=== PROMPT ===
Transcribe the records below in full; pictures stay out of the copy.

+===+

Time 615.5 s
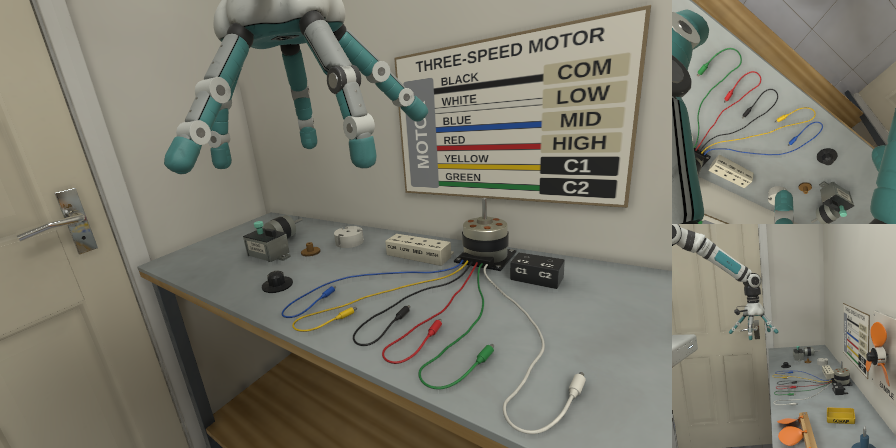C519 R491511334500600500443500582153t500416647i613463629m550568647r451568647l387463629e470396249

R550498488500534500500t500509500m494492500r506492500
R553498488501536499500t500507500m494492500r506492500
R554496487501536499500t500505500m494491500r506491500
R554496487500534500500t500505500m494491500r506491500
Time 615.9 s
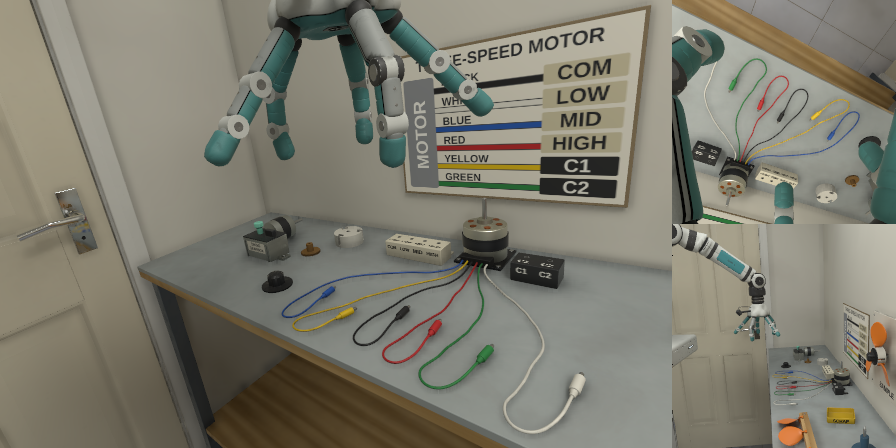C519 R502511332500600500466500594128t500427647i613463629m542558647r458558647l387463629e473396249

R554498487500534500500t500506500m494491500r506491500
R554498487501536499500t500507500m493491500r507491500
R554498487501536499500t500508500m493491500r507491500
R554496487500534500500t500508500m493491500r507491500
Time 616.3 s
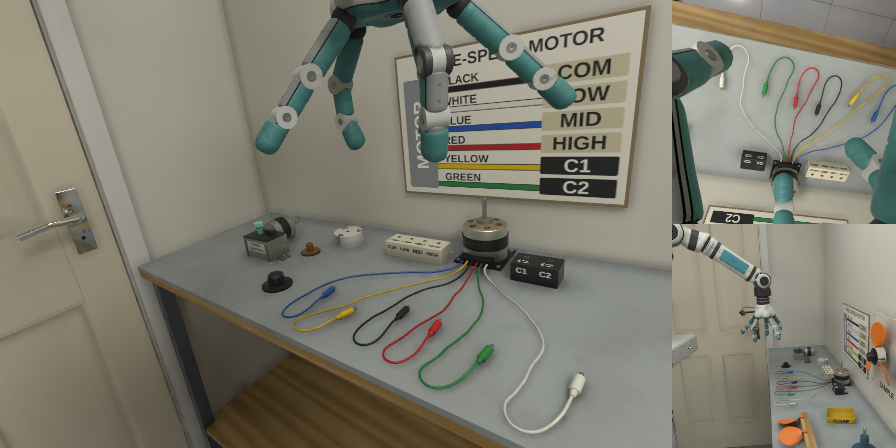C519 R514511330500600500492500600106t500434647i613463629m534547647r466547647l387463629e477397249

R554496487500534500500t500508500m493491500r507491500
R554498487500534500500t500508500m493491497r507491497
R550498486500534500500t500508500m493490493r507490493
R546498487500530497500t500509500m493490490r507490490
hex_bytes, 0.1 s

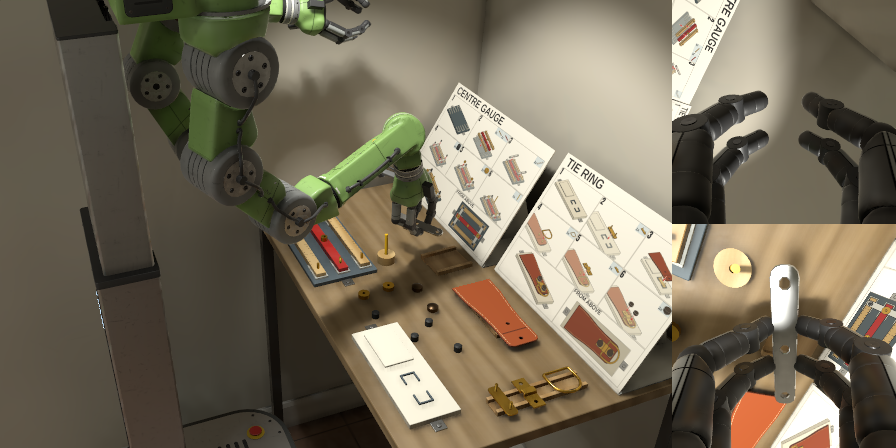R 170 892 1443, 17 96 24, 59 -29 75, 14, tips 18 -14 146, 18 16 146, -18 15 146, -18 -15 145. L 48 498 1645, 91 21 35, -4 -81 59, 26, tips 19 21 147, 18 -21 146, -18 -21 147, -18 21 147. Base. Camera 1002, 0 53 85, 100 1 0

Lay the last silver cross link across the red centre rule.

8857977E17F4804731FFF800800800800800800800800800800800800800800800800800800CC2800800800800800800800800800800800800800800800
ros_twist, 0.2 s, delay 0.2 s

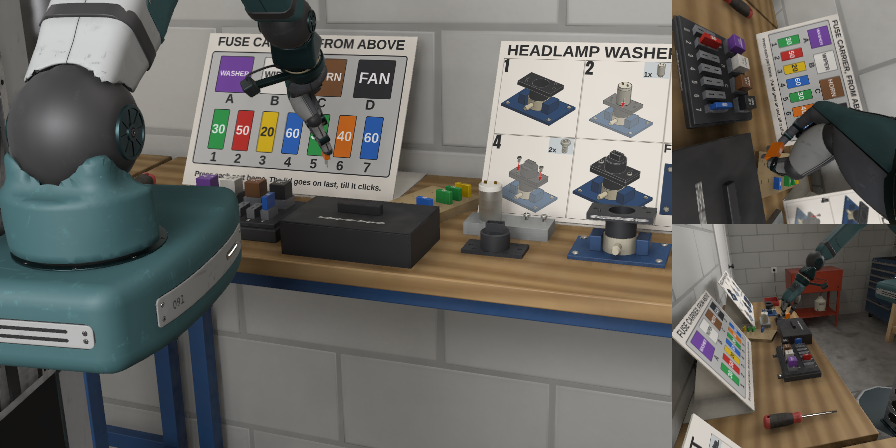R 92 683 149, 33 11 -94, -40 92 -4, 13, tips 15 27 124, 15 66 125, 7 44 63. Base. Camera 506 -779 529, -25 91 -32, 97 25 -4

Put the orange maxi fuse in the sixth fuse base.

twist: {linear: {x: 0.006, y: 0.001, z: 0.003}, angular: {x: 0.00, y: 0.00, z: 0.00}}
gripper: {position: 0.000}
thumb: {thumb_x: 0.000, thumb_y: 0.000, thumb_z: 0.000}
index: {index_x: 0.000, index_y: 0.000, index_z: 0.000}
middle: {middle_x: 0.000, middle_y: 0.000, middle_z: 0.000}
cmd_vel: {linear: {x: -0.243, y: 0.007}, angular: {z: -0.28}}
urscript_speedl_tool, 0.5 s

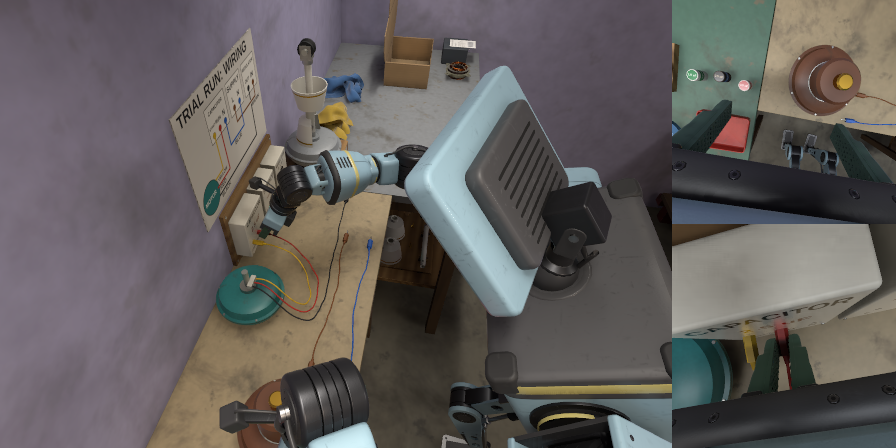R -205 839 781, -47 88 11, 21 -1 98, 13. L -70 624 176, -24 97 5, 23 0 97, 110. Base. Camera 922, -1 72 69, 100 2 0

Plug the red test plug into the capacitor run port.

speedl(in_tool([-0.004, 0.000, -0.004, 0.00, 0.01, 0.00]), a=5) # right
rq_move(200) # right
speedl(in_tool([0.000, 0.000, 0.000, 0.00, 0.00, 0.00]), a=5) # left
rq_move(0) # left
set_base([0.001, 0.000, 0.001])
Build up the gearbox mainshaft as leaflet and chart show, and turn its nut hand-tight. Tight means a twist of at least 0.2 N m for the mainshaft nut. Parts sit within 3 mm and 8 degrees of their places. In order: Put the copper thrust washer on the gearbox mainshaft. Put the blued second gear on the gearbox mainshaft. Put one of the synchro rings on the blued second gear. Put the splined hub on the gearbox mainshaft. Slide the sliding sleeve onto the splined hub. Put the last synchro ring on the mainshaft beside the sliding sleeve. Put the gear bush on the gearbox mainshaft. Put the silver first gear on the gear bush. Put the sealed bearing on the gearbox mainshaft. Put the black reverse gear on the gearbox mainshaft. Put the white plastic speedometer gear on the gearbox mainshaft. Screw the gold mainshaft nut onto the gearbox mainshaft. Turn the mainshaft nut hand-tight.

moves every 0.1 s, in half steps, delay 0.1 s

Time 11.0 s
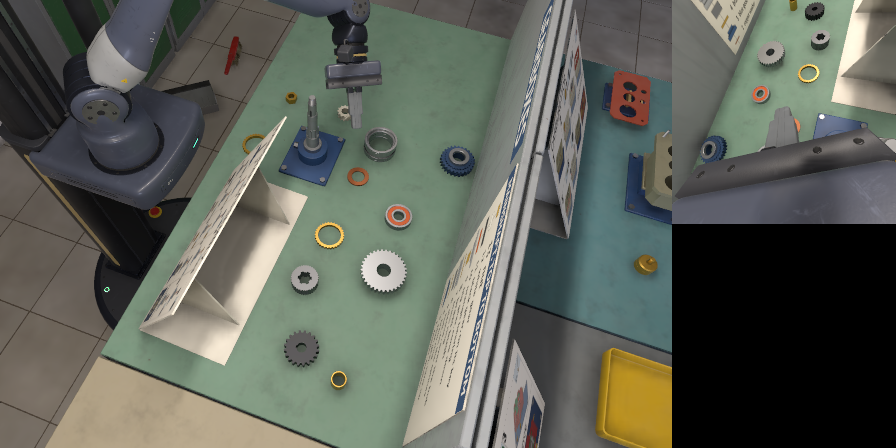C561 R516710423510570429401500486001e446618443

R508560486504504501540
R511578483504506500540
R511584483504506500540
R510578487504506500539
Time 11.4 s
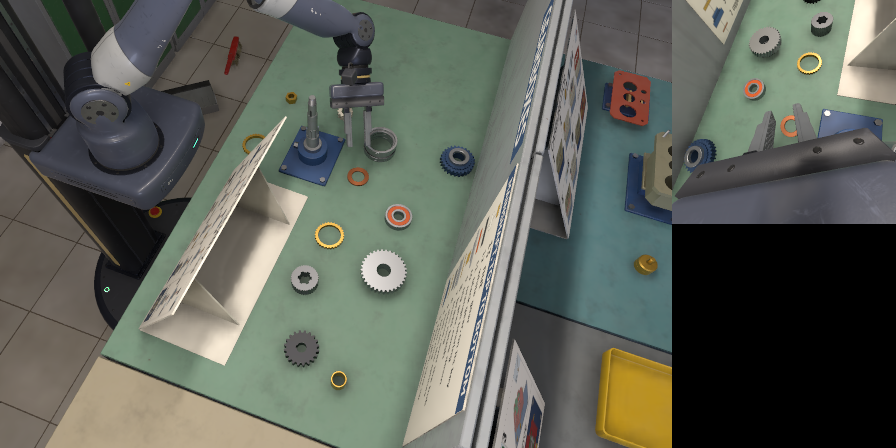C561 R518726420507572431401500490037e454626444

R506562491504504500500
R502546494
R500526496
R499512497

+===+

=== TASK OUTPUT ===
Time 615.5 s
C519 R491511334500600500443500582153t500416647i613463629m550568647r451568647l387463629e470396249

R550498488500534500500t500509500m494492500r506492500
R553498488501536499500t500507500m494492500r506492500
R554496487501536499500t500505500m494491500r506491500
R554496487500534500500t500505500m494491500r506491500
Time 615.9 s
C519 R502511332500600500466500594128t500427647i613463629m542558647r458558647l387463629e473396249

R554498487500534500500t500506500m494491500r506491500
R554498487501536499500t500507500m493491500r507491500
R554498487501536499500t500508500m493491500r507491500
R554496487500534500500t500508500m493491500r507491500
Time 616.3 s
C519 R514511330500600500492500600106t500434647i613463629m534547647r466547647l387463629e477397249

R554496487500534500500t500508500m493491500r507491500
R554498487500534500500t500508500m493491497r507491497
R550498486500534500500t500508500m493490493r507490493
R546498487500530497500t500509500m493490490r507490490
hex_bytes, 0.1 s

R 170 892 1443, 17 96 24, 59 -29 75, 14, tips 18 -14 146, 18 16 146, -18 15 146, -18 -15 145. L 48 498 1645, 91 21 35, -4 -81 59, 26, tips 19 21 147, 18 -21 146, -18 -21 147, -18 21 147. Base. Camera 1002, 0 53 85, 100 1 0

Lay the last silver cross link across the red centre rule.

8857977E17F4804731FFF800800800800800800800800800800800800800800800800800800CC2800800800800800800800800800800800800800800800
ros_twist, 0.2 s, delay 0.2 s

R 92 683 149, 33 11 -94, -40 92 -4, 13, tips 15 27 124, 15 66 125, 7 44 63. Base. Camera 506 -779 529, -25 91 -32, 97 25 -4

Put the orange maxi fuse in the sixth fuse base.

twist: {linear: {x: 0.006, y: 0.001, z: 0.003}, angular: {x: 0.00, y: 0.00, z: 0.00}}
gripper: {position: 0.000}
thumb: {thumb_x: 0.000, thumb_y: 0.000, thumb_z: 0.000}
index: {index_x: 0.000, index_y: 0.000, index_z: 0.000}
middle: {middle_x: 0.000, middle_y: 0.000, middle_z: 0.000}
cmd_vel: {linear: {x: -0.243, y: 0.007}, angular: {z: -0.28}}
urscript_speedl_tool, 0.5 s

R -205 839 781, -47 88 11, 21 -1 98, 13. L -70 624 176, -24 97 5, 23 0 97, 110. Base. Camera 922, -1 72 69, 100 2 0

Plug the red test plug into the capacitor run port.

speedl(in_tool([-0.004, 0.000, -0.004, 0.00, 0.01, 0.00]), a=5) # right
rq_move(200) # right
speedl(in_tool([0.000, 0.000, 0.000, 0.00, 0.00, 0.00]), a=5) # left
rq_move(0) # left
set_base([0.001, 0.000, 0.001])
Build up the gearbox mainshaft as leaflet and chart show, and turn its nut hand-tight. Tight means a twist of at least 0.2 N m for the mainshaft nut. Parts sit within 3 mm and 8 degrees of their places. In order: Put the copper thrust washer on the gearbox mainshaft. Put the blued second gear on the gearbox mainshaft. Put one of the synchro rings on the blued second gear. Put the splined hub on the gearbox mainshaft. Slide the sliding sleeve onto the splined hub. Put the last synchro ring on the mainshaft beside the sliding sleeve. Put the gear bush on the gearbox mainshaft. Put the silver first gear on the gear bush. Put the sealed bearing on the gearbox mainshaft. Put the black reverse gear on the gearbox mainshaft. Put the white plastic speedometer gear on the gearbox mainshaft. Screw the gold mainshaft nut onto the gearbox mainshaft. Turn the mainshaft nut hand-tight.

moves every 0.1 s, in half steps, delay 0.1 s

Time 11.0 s
C561 R516710423510570429401500486001e446618443

R508560486504504501540
R511578483504506500540
R511584483504506500540
R510578487504506500539
Time 11.4 s
C561 R518726420507572431401500490037e454626444

R506562491504504500500
R502546494
R500526496
R499512497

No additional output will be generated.